EXTRACTS: The row is strikingly similar to that experienced by Shell over the $20bn Sakhalin 2 gas project, which at the time was Russia’s largest direct foreign investment. After months of warnings from Mr Mitvol over environmental breaches committed by Shell, and threats to revoke its licence, the Anglo-Dutch oil major and its Western partners were forced to sell a majority stake in the project to Gazprom at the beginning of the year. Mr Mitvol, who enjoys close ties with President Vladimir Putin, is the same regulator who targeted Shell over its giant Sakhalin 2 project.

THE ARTICLE

By Tim Webb
Published: 20 May 2007

BP is set to lose its prize asset in Russia as the country’s government continues to wrest back control of its natural resources from Western-owned companies.

Russian energy authorities announced earlier this year that BP’s Russian subsidiary, TNK-BP, was in breach of its licence to operate the huge Kovykta gas field in Siberia.

Oleg Mitvol, the head of Rosprirodnadzor (RPN), the Russian energy and mining regulator, subsequently launched an inspection of TNK-BP’s performance. It is believed that he is close to recommending that the company should be stripped of its prize.

TNK-BP, which is listed in Moscow, has a market capitalisation of $30bn (£15bn), with much of its value tied up in the Kovykta field.
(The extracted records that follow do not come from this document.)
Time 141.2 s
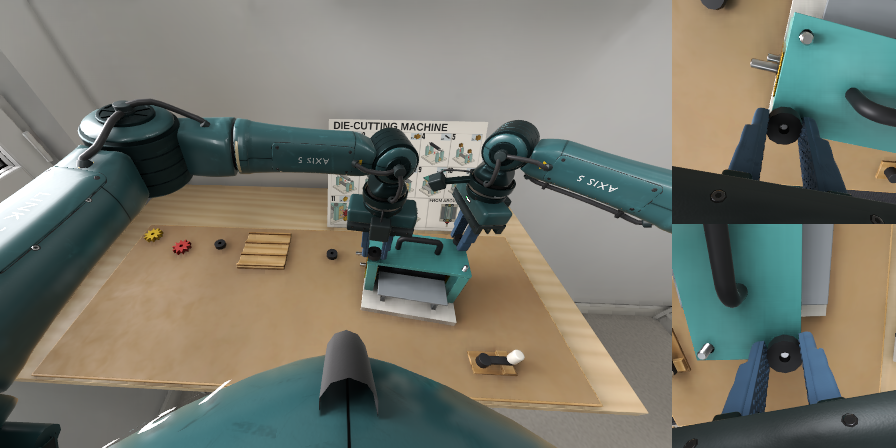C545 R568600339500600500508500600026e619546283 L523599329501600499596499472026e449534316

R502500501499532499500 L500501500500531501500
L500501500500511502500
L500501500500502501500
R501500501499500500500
Mr Mitvol, who enjoys close ties with President Vladimir Putin, is the same regulator who targeted Shell over its giant Sakhalin 2 project.

He is expected to file his report into Kovykta by the end of this month to Rosnedra, another Russian energy authority, which will make the final ruling on TNK-BP’s future.

The loss of the Kovykta field would be a bitter blow to BP, which is still reeling from the early resignation of Lord Browne, its former chief executive, who quit after it was revealed that he had lied to a High Court judge over how he met his boyfriend. Lord Browne was replaced earlier this month by Tony Hayward.

BP, like other energy majors, is struggling to replace its faltering reserves, and the loss of such a key gas field will put its share price under pressure. Initial estimates for fully developing the Kovykta field and building a pipeline to export the gas to China put the cost at a minimum of $15bn.

If, as now seems likely, RPN concludes that TNK-BP is still not meeting the terms of its licence, it can recommend that it be revoked. In an interview with The Independent on Sunday, Mr Mitvol said: “If nothing good changes, we will give the documents to Rosnedra.”

Asked what the likelihood was of RPN’s report being “good news” for TNK-BP, he said: “The chance is very low.”

Mr Mitvol added that once a new bill restricting foreign participation in Russia’s natural resources is passed, the government can pick up the licence.

This week, Rusia Petroleum, which is majority owned by TNK-BP and owns the Kovykta field, will challenge RPN and Rosnedra over the possible revocation of its licence at a preliminary court hearing in the Siberian city of Irkutsk. But even if Rusia Petroleum is successful, it is unlikely the court’s jurisdiction would be recognised by the Kremlin.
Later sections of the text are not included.